At Work Among the Natives

The Gospel of Europe and its evangelists (via Instapundit):

And second of all, Europeans get no sympathy from me because I have never, ever seen an American, upon finding out that someone to whom they were speaking hailed from another country, say, "Oh, I hate your country!" and regale the guest to our shores with a half-hour litany of why the foreigner's country, culture, and customs are utterly repulsive. Yet I have not only repeatedly met with this treatment on each of my trips to Europe, but also found, when I repeated them to a native of whatever country I was in, that my putative host defended this behavior with some variation on "Well, you have to admit they're right."
I find this person's experience entirely plausible, given this anthropological fact: I have yet to make it through a San Francisco dinner party with French or German expatriates in attendance without being lectured on America's lack of social services, light rail, and/or handgun controls. The suspense is mainly in not knowing which of the points of the litany they'll be emphasizing that evening. Marginally polite when you're over there, but this from folks who have voted against Europe with their feet, and shifted their tax dollars to the Marines.
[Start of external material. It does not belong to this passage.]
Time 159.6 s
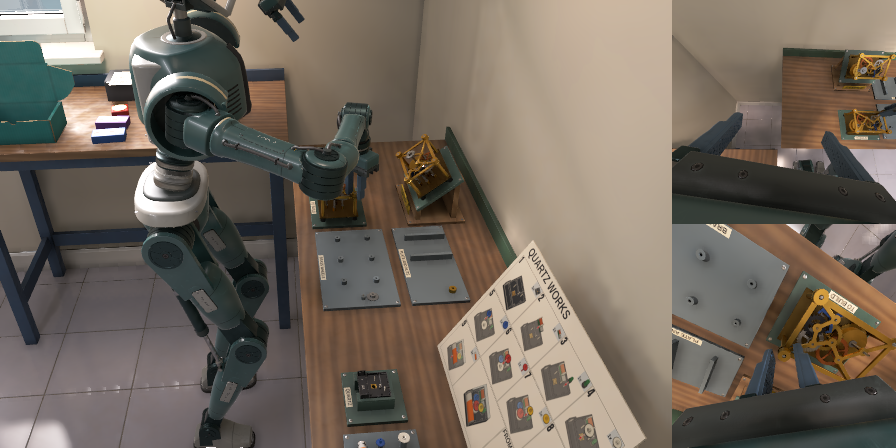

Their thinking is, of course: "I know all that social welfare stuff is nice, but in the end I had to think about my career opportunities and my quality of life." But have they ever considered that the United States has perhaps faced exactly the same difficult tradeoff as a country, and settled it in the same manner?

Since the Ugly European delivering his lecture round the dinner table is making what is essentially a moral argument against American failings like greed (lack of social spending) and laziness (cars), I wonder why the moral issues associated with his own immigration go so discreetly unmentioned and so automatically get a pass? He knows Europe is a more just and equitable place, and that the American military is out of control, and yet, one of Europe's best and brightest, he's shifting his time and money from the one to the other for the sake of his career. And yes, the Americans are usually polite to a fault and either agree with his criticisms or dutifully listen in silence. But does the European, alone in his room later, never ponder these things?

Who's more to blame: some cannibals who don't know any better, or a failed priest who preaches Catholic dogma at the natives while dining with them on human flesh? Well, unfortunate imagery for a dinner party.

Putting their behavior in the most charitable light--i.e. overlooking the apparently venal motives for their desertion of the ramparts of civilization in Eutopia--we could say that what they are engaged in over here is nothing less than overseas missionary work.

In which case this is the latest in a line of "they said it couldn't be done" Euro-achievements: figuring out how overseas missionary work can be done without sacrificing cash, career, or creature comforts--in fact while enjoying more of all three. Add this to a list that includes figuring out how to keep your country safe with minimal defense spending.

I sometimes think the EU flag should be a diagram of someone's proverbial attempt to square the circle, with a brave and hopeful "QED" placed at the bottom. Or perhaps simply a cake that's had and eaten too, though I'm not sure how you draw that.